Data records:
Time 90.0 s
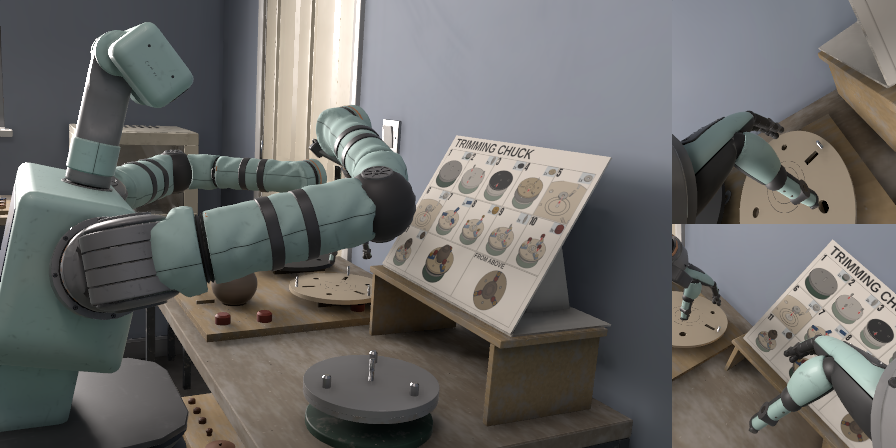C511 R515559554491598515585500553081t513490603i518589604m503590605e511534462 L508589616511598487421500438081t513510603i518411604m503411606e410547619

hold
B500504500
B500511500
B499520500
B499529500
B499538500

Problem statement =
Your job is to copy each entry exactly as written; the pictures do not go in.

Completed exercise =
Time 90.0 s
C511 R515559554491598515585500553081t513490603i518589604m503590605e511534462 L508589616511598487421500438081t513510603i518411604m503411606e410547619

hold
B500504500
B500511500
B499520500
B499529500
B499538500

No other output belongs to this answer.